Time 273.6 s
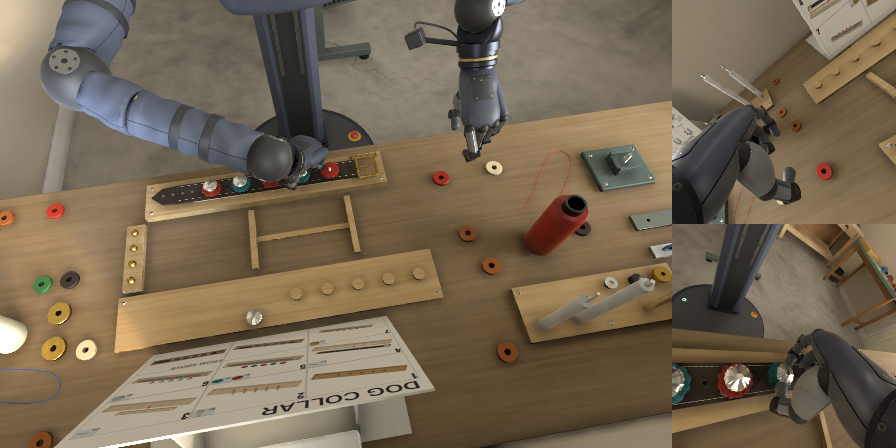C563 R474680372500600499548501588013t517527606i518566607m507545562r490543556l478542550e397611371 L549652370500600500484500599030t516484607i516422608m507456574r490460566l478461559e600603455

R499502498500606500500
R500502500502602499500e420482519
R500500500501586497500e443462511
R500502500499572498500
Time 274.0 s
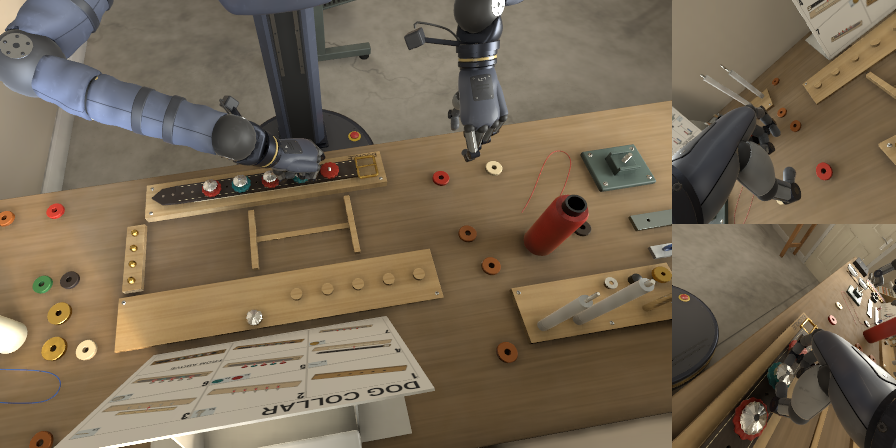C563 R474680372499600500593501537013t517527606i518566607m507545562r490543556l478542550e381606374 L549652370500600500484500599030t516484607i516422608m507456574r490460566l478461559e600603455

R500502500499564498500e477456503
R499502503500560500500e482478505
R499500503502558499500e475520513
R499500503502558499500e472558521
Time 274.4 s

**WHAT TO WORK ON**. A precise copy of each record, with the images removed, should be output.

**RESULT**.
Time 273.6 s
C563 R474680372500600499548501588013t517527606i518566607m507545562r490543556l478542550e397611371 L549652370500600500484500599030t516484607i516422608m507456574r490460566l478461559e600603455

R499502498500606500500
R500502500502602499500e420482519
R500500500501586497500e443462511
R500502500499572498500
Time 274.0 s
C563 R474680372499600500593501537013t517527606i518566607m507545562r490543556l478542550e381606374 L549652370500600500484500599030t516484607i516422608m507456574r490460566l478461559e600603455

R500502500499564498500e477456503
R499502503500560500500e482478505
R499500503502558499500e475520513
R499500503502558499500e472558521
Time 274.4 s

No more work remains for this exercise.